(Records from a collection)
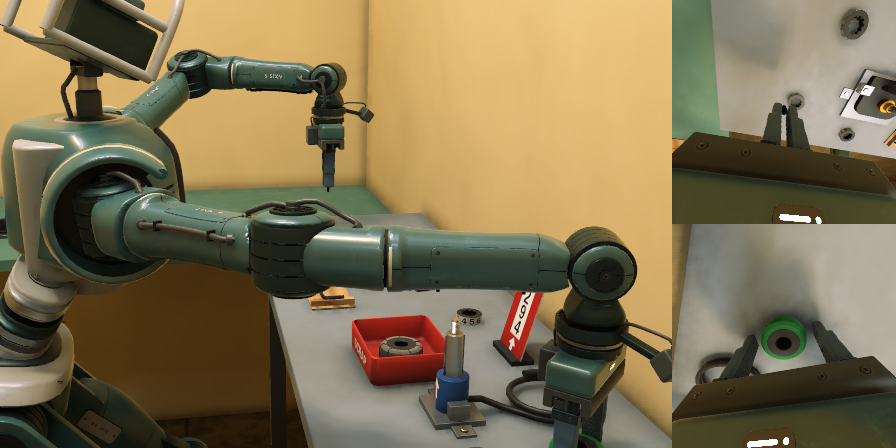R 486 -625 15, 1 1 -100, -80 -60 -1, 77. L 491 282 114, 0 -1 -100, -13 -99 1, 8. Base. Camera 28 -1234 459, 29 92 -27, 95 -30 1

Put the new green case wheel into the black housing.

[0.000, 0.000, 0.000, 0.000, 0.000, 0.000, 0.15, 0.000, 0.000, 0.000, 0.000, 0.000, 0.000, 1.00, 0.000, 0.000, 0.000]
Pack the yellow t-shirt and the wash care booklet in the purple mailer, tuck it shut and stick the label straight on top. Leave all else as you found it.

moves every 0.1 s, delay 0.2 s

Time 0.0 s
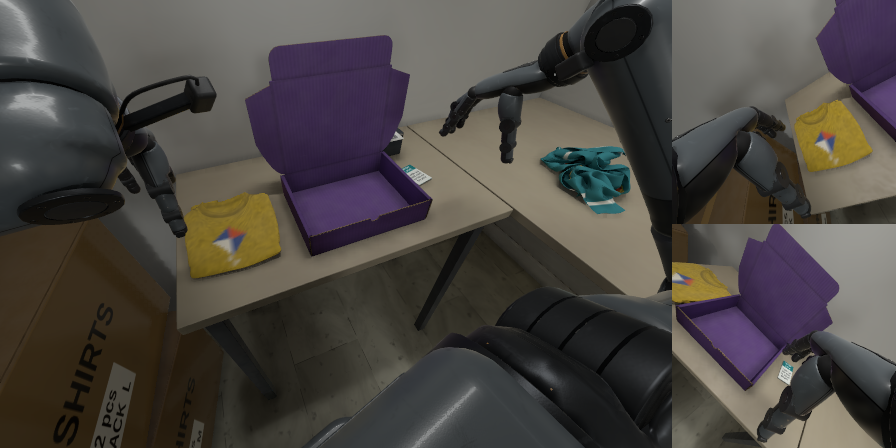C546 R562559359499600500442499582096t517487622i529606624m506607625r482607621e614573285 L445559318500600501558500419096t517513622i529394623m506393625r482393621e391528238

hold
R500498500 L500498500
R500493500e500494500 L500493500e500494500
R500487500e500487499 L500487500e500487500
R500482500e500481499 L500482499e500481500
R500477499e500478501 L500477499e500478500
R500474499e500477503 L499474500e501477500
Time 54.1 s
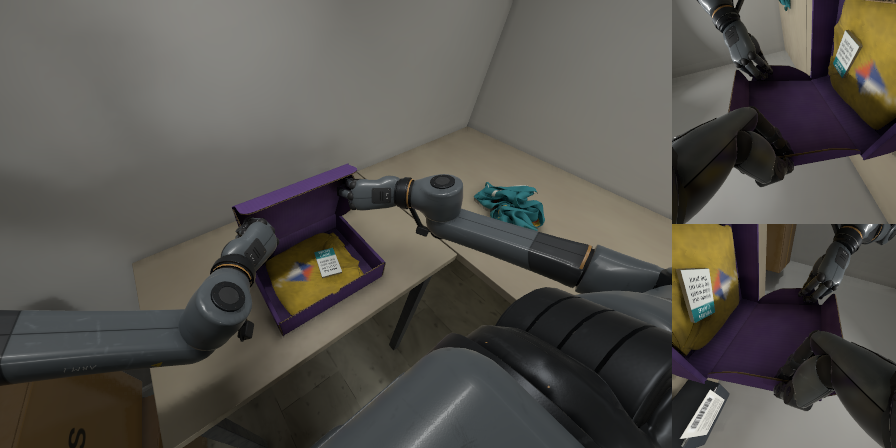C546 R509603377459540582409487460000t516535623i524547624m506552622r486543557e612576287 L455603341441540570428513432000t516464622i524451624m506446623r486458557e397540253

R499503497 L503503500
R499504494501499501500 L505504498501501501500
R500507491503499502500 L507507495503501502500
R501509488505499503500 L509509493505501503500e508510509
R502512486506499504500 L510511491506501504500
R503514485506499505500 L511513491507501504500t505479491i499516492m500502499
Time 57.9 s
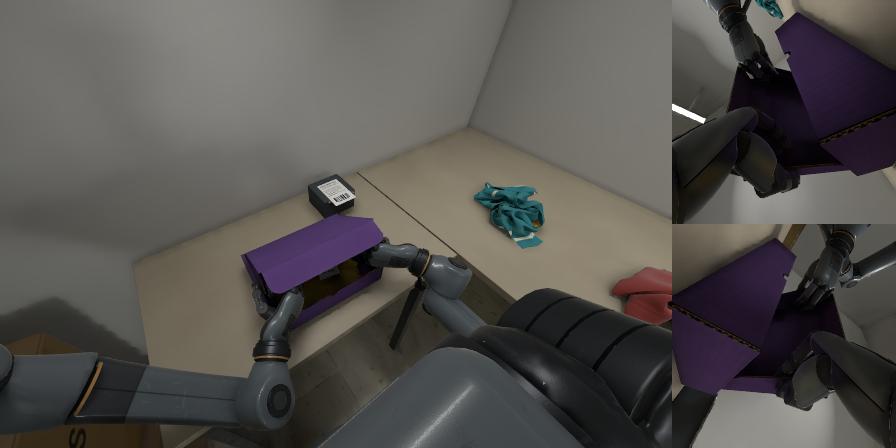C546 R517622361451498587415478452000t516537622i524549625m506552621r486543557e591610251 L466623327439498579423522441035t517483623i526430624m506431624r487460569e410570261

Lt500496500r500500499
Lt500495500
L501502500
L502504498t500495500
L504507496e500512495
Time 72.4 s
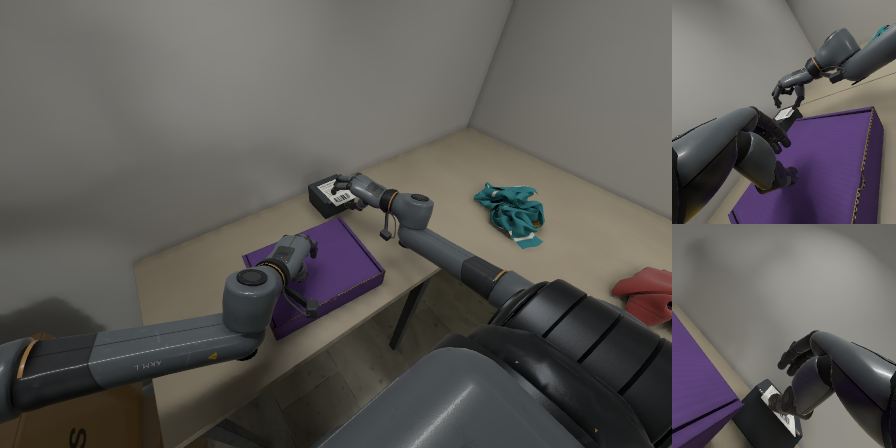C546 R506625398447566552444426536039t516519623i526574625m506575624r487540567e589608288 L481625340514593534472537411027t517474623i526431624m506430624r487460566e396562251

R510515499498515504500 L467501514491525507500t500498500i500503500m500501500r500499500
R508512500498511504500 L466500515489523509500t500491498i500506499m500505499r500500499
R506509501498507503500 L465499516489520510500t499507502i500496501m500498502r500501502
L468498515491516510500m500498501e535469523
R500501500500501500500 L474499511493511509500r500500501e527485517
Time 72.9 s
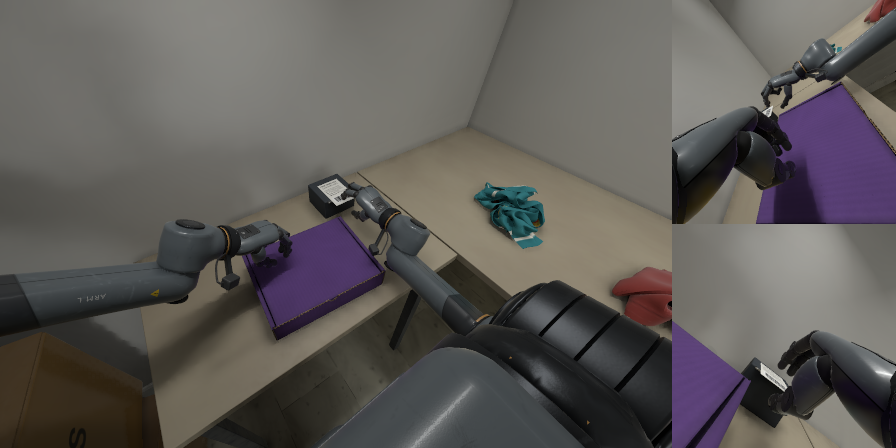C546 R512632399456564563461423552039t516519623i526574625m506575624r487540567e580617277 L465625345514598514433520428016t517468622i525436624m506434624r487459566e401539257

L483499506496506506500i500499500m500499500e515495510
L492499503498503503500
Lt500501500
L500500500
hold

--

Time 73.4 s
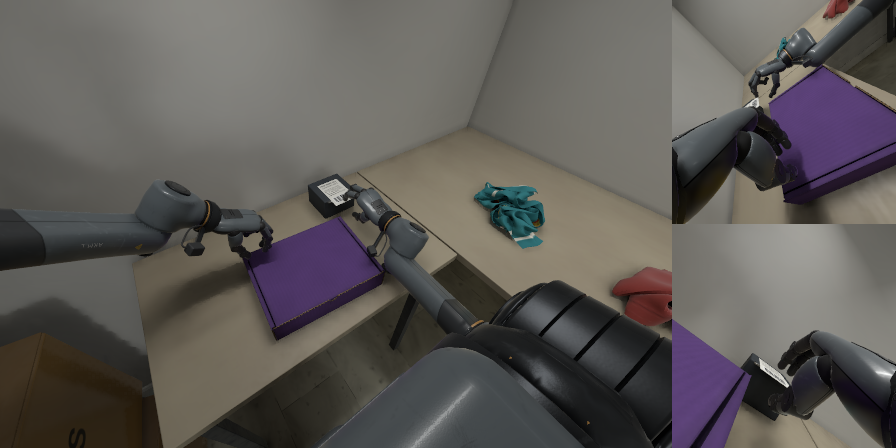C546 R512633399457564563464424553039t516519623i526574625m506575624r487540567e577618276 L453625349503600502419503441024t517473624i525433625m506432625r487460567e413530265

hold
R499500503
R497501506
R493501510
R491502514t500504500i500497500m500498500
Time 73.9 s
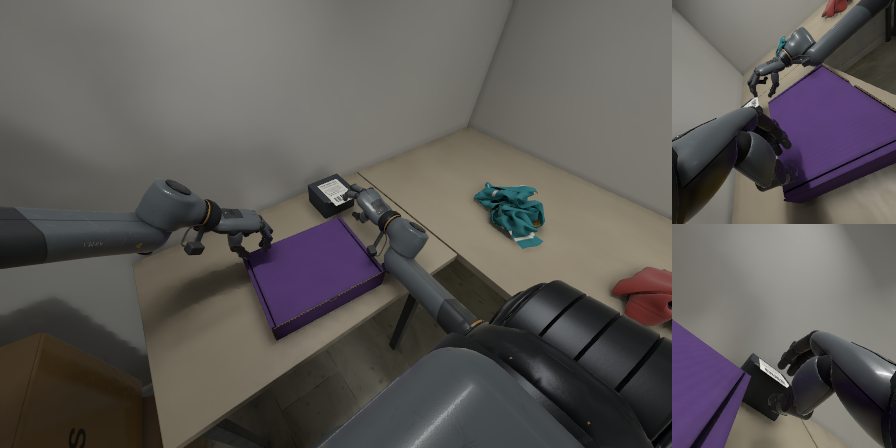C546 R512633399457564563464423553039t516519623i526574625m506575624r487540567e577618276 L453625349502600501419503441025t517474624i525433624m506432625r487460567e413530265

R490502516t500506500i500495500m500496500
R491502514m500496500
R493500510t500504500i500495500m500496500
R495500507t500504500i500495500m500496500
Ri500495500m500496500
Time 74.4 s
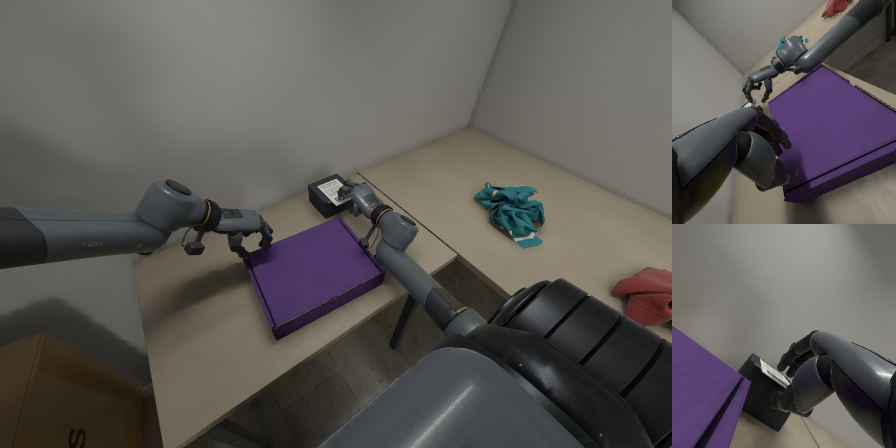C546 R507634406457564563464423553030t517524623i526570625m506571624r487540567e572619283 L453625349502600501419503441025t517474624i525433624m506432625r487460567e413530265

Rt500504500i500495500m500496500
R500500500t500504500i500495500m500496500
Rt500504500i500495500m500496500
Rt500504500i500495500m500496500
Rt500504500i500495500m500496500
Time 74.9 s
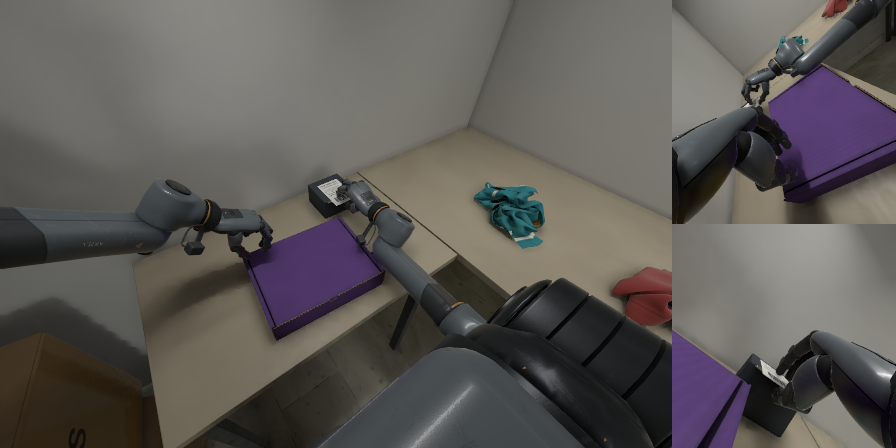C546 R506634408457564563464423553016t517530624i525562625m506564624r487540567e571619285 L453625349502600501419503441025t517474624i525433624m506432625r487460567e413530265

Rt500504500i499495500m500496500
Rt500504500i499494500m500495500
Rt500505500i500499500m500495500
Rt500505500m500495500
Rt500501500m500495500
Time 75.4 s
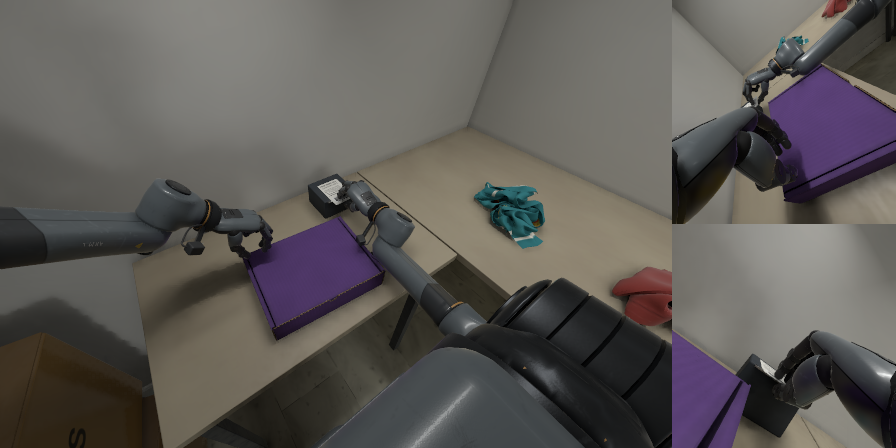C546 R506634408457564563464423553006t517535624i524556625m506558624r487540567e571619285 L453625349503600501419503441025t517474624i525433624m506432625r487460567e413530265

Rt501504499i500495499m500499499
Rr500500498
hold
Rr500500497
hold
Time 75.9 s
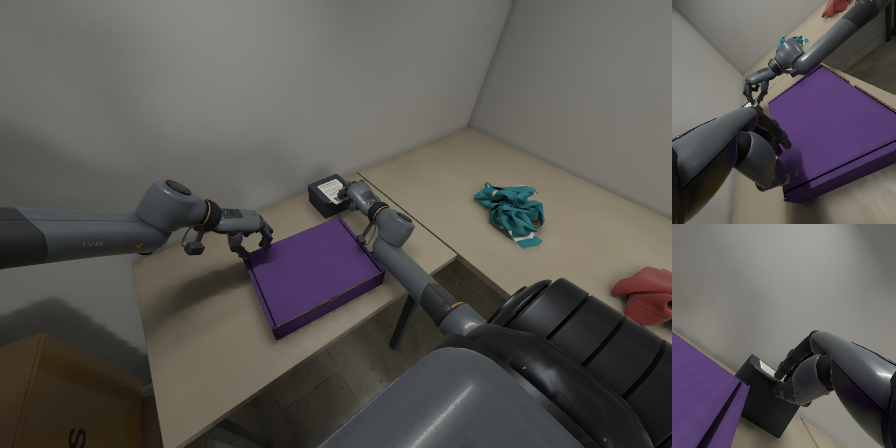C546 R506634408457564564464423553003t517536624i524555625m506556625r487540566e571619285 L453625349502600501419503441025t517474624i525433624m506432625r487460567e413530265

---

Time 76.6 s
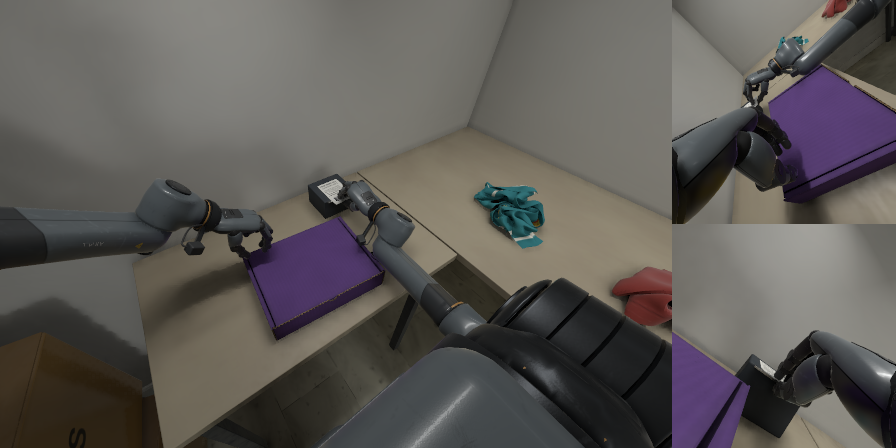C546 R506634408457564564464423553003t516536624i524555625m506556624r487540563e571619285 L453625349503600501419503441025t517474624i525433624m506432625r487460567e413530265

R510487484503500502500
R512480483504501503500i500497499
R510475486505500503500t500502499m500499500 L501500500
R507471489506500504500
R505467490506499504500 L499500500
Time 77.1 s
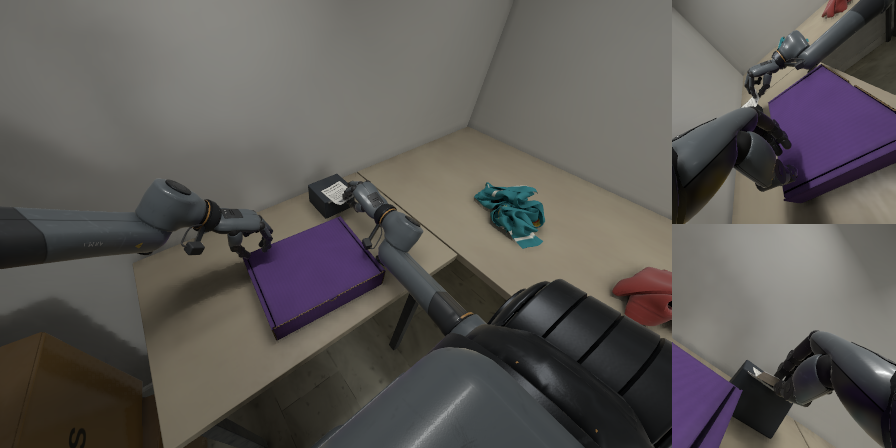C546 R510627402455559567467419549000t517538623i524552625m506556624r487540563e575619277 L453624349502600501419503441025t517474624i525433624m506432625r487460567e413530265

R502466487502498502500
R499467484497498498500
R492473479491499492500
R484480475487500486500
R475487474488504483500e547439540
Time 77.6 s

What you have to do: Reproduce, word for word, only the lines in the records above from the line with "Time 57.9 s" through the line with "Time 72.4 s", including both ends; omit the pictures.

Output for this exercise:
Time 57.9 s
C546 R517622361451498587415478452000t516537622i524549625m506552621r486543557e591610251 L466623327439498579423522441035t517483623i526430624m506431624r487460569e410570261

Lt500496500r500500499
Lt500495500
L501502500
L502504498t500495500
L504507496e500512495
Time 72.4 s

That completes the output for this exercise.